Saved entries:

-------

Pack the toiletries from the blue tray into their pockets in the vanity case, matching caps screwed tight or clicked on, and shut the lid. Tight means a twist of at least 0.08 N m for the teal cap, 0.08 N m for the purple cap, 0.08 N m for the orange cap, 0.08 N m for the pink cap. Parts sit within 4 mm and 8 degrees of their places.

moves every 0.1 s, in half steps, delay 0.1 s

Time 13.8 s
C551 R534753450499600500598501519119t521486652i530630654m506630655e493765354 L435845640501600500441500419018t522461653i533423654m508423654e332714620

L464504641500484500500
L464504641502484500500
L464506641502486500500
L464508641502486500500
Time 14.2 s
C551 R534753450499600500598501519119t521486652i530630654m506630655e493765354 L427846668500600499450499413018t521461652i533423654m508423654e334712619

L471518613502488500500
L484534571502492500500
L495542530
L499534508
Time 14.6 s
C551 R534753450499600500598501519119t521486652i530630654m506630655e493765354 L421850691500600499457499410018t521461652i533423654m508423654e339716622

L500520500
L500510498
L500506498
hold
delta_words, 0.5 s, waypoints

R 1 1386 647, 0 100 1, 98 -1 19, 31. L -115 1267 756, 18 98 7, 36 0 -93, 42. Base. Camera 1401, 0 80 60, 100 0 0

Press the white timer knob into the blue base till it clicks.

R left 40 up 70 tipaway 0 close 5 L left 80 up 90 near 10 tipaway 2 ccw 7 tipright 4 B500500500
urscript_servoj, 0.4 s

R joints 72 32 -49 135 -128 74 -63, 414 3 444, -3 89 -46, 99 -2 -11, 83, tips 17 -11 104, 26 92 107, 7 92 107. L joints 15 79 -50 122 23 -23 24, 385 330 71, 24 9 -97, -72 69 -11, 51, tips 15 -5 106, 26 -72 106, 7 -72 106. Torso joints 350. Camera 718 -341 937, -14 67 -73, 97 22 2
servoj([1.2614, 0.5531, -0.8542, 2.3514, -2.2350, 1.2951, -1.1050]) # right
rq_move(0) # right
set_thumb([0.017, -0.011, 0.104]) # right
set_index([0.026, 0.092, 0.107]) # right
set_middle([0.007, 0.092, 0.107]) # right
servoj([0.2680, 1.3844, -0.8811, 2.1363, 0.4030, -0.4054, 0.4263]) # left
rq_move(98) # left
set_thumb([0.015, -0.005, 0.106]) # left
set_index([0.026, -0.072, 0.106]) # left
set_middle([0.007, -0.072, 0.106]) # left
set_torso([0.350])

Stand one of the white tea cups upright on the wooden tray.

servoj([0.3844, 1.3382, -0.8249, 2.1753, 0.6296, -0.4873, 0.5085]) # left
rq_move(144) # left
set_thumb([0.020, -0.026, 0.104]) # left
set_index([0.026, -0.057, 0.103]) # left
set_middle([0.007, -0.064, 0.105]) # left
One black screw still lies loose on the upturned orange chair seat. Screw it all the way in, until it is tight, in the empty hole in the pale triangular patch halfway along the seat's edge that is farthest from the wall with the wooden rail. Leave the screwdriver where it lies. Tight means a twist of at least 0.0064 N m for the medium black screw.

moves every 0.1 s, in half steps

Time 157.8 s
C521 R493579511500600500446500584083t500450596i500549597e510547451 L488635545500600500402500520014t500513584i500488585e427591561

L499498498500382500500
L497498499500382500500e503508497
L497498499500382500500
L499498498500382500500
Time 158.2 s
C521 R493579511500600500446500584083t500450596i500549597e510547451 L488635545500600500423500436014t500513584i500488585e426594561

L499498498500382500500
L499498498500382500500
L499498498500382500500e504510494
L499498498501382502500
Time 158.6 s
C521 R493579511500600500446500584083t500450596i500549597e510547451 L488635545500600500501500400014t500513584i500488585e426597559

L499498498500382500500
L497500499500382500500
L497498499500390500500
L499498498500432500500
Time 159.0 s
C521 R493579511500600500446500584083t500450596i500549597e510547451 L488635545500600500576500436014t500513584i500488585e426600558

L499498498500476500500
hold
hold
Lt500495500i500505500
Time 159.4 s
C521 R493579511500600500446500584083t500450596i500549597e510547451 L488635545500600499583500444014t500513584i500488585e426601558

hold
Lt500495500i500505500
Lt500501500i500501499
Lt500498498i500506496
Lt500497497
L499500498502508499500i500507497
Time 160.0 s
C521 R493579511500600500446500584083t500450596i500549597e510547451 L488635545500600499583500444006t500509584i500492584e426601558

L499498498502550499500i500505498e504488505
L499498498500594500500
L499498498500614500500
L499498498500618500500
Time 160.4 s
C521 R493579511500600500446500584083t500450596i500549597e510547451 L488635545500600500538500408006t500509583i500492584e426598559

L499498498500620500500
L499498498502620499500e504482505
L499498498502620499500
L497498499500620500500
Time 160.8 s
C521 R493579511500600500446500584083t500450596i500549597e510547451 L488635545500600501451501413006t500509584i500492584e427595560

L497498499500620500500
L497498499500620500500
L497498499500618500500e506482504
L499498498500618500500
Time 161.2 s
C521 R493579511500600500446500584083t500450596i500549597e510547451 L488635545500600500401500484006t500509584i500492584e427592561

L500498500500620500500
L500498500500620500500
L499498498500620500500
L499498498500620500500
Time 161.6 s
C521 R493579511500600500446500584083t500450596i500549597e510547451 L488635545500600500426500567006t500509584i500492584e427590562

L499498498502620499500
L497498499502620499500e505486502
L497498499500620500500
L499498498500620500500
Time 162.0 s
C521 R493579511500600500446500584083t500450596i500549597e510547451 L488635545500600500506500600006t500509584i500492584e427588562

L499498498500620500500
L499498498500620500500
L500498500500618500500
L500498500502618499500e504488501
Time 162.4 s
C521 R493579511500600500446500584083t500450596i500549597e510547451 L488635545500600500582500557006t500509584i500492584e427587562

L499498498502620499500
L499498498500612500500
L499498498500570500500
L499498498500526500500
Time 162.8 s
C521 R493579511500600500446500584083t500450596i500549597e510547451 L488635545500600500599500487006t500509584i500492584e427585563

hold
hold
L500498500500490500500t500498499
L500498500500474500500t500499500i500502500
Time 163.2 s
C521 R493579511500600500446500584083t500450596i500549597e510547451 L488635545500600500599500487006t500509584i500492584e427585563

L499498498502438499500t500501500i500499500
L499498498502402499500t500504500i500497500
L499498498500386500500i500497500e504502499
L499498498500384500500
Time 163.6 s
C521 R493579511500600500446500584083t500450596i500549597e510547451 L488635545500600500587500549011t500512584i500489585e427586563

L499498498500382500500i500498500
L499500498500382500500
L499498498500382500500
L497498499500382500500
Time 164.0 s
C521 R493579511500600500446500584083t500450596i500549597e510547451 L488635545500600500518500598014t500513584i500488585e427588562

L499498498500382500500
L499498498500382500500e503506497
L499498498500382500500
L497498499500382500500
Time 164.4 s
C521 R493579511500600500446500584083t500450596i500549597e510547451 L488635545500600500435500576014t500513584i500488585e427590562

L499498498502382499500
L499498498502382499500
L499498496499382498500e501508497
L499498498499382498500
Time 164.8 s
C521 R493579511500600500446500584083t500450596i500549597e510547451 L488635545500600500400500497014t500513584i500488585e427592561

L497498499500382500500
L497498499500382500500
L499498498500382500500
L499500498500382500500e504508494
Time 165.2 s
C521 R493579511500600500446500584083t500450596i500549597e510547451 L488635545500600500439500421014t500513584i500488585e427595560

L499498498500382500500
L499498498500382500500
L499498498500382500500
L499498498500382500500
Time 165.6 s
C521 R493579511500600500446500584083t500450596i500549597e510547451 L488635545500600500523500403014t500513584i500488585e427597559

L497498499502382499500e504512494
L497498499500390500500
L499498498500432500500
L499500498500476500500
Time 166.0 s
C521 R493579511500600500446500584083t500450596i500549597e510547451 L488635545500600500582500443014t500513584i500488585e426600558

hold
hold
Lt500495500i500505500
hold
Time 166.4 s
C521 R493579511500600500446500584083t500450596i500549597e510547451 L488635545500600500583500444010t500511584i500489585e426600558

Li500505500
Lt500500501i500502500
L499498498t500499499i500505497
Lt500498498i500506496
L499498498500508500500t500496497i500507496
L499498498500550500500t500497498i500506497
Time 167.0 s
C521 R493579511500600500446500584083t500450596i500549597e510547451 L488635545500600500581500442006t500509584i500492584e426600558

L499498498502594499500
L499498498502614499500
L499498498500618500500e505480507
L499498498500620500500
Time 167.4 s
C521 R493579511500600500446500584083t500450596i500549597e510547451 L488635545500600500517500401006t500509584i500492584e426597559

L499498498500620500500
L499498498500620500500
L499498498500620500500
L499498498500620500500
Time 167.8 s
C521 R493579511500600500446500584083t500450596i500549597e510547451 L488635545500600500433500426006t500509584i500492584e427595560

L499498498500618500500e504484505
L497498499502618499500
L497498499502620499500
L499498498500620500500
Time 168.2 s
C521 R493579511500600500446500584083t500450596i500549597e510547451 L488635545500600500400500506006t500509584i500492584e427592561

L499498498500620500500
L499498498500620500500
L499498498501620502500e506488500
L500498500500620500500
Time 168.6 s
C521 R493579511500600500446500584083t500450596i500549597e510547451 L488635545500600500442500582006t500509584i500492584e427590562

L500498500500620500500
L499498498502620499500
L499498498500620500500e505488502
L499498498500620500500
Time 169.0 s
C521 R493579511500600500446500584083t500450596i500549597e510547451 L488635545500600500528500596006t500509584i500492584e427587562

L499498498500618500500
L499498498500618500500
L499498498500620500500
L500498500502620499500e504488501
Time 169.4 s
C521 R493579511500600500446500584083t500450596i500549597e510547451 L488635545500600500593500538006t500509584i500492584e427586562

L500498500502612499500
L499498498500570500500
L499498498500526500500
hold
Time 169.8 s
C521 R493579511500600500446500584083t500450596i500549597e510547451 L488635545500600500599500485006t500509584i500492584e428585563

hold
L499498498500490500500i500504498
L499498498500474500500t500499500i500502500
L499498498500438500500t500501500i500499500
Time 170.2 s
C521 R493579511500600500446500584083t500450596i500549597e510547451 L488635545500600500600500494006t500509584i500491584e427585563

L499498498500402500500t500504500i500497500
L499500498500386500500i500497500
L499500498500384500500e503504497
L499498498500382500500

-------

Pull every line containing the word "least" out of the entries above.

Pack the toiletries from the blue tray into their pockets in the vanity case, matching caps screwed tight or clicked on, and shut the lid. Tight means a twist of at least 0.08 N m for the teal cap, 0.08 N m for the purple cap, 0.08 N m for the orange cap, 0.08 N m for the pink cap. Parts sit within 4 mm and 8 degrees of their places.
One black screw still lies loose on the upturned orange chair seat. Screw it all the way in, until it is tight, in the empty hole in the pale triangular patch halfway along the seat's edge that is farthest from the wall with the wooden rail. Leave the screwdriver where it lies. Tight means a twist of at least 0.0064 N m for the medium black screw.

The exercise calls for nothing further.